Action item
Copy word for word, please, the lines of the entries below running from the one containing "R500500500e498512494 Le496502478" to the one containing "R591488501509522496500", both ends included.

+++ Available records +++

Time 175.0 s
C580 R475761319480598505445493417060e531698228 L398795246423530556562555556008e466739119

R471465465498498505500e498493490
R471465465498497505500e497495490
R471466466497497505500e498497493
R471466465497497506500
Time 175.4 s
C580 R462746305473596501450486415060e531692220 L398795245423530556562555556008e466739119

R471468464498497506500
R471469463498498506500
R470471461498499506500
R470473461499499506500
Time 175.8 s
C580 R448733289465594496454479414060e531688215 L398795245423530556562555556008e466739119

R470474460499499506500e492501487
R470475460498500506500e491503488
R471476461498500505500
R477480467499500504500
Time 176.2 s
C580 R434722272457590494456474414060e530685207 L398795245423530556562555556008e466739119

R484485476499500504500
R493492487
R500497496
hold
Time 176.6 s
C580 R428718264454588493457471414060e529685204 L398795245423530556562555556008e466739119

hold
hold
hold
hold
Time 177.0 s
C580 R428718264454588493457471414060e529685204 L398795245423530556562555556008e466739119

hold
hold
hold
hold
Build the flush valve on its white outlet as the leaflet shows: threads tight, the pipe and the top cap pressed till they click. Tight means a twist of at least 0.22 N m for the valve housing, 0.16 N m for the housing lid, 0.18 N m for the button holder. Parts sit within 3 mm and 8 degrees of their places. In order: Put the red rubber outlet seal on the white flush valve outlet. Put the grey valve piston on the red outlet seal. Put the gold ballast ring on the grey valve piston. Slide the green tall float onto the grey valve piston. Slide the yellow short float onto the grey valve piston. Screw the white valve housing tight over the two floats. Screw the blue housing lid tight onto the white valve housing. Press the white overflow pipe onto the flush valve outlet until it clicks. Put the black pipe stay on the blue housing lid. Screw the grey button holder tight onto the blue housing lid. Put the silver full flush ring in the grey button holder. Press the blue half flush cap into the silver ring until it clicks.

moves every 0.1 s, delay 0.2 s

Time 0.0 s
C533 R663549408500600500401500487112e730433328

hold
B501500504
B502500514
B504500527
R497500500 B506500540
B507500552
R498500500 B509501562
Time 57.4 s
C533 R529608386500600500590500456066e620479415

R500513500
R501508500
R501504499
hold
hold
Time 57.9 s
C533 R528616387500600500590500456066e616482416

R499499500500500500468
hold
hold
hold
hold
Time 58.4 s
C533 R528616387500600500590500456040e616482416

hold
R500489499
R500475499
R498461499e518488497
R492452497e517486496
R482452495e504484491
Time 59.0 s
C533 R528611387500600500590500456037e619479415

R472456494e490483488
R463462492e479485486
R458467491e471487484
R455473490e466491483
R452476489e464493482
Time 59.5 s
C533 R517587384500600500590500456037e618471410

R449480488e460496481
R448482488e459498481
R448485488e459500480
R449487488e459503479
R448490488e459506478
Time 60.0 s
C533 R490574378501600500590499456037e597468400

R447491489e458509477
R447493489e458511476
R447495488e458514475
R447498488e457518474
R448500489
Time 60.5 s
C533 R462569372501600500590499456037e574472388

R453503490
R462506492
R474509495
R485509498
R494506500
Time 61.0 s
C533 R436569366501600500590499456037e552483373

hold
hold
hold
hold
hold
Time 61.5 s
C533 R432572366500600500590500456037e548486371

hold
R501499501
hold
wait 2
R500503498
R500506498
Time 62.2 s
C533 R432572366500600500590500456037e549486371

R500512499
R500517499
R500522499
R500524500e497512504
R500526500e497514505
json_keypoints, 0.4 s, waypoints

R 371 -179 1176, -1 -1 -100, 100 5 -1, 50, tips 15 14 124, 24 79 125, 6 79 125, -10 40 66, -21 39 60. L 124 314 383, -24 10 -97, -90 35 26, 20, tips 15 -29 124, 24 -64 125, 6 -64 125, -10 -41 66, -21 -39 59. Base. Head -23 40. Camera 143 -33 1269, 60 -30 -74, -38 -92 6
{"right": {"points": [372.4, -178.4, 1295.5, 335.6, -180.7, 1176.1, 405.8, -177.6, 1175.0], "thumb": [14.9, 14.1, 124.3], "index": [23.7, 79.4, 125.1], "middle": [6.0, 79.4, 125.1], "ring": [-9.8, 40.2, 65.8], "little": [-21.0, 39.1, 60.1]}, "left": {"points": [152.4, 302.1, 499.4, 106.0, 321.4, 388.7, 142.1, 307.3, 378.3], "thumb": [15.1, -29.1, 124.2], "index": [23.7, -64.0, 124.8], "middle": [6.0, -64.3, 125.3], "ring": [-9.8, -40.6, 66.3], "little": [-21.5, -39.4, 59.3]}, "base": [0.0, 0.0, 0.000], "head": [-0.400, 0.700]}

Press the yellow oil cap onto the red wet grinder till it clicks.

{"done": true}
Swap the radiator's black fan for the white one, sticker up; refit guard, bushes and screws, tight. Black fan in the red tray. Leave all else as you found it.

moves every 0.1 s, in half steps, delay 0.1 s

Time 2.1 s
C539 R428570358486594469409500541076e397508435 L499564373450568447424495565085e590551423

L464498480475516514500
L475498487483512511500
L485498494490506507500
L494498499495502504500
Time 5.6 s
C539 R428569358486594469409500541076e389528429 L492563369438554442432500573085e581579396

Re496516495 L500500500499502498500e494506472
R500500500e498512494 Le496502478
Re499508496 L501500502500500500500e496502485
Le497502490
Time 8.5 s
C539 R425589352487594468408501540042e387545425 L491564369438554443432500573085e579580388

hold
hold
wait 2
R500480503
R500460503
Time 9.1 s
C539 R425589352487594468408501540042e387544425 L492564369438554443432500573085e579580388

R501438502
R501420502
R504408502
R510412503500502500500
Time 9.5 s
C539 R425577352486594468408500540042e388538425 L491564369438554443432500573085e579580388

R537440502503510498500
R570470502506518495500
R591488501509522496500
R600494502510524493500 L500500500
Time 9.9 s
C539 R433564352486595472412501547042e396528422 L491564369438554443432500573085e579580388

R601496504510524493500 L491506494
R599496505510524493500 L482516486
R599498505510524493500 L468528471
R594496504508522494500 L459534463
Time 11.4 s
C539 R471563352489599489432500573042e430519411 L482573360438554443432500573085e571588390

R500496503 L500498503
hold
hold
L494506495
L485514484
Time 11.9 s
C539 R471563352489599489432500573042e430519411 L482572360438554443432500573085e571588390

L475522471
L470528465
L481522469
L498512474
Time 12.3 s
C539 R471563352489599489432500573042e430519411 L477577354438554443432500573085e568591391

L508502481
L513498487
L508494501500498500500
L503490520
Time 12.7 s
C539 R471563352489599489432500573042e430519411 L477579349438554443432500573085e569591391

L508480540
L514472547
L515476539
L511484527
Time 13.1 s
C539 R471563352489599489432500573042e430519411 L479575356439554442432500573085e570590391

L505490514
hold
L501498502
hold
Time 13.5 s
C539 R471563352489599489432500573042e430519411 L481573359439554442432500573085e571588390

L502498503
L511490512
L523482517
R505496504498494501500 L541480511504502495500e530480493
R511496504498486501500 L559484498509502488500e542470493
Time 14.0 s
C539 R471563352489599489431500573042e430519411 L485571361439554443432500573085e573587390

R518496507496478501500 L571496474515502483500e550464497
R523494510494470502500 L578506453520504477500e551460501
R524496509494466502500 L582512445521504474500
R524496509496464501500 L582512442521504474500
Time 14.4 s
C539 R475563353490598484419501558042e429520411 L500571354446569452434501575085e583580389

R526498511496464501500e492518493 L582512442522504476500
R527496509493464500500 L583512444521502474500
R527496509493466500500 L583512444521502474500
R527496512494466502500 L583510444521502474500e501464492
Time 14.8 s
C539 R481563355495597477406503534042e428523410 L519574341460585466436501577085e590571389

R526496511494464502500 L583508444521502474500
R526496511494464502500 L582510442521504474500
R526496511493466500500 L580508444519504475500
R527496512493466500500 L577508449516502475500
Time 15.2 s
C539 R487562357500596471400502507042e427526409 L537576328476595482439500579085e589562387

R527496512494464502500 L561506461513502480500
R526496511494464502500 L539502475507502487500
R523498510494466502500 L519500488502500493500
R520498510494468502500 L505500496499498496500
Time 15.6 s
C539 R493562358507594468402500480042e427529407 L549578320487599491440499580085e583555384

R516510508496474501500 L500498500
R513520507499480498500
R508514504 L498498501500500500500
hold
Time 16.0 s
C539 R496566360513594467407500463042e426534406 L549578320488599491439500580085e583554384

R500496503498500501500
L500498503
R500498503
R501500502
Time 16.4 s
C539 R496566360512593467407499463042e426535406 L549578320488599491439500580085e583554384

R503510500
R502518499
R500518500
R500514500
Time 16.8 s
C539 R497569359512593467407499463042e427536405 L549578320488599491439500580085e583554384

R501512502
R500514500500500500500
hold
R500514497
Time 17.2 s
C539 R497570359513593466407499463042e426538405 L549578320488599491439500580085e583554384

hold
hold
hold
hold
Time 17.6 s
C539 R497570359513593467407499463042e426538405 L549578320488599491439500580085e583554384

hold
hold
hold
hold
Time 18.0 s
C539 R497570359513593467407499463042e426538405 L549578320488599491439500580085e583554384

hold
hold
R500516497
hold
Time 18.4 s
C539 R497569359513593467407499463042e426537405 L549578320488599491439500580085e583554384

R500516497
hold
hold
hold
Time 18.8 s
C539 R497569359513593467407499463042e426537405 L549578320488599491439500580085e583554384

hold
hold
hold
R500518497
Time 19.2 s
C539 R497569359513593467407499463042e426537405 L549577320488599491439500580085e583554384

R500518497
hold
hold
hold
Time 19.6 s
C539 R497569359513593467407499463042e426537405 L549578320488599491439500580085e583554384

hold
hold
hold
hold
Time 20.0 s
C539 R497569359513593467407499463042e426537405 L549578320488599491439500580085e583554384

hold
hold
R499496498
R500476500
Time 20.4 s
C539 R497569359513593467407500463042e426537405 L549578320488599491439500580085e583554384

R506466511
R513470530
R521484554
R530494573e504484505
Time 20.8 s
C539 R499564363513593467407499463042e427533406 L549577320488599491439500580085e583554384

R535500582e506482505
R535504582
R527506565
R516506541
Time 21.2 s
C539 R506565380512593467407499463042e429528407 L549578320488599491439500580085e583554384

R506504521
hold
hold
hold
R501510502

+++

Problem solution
R500500500e498512494 Le496502478
Re499508496 L501500502500500500500e496502485
Le497502490
Time 8.5 s
C539 R425589352487594468408501540042e387545425 L491564369438554443432500573085e579580388

hold
hold
wait 2
R500480503
R500460503
Time 9.1 s
C539 R425589352487594468408501540042e387544425 L492564369438554443432500573085e579580388

R501438502
R501420502
R504408502
R510412503500502500500
Time 9.5 s
C539 R425577352486594468408500540042e388538425 L491564369438554443432500573085e579580388

R537440502503510498500
R570470502506518495500
R591488501509522496500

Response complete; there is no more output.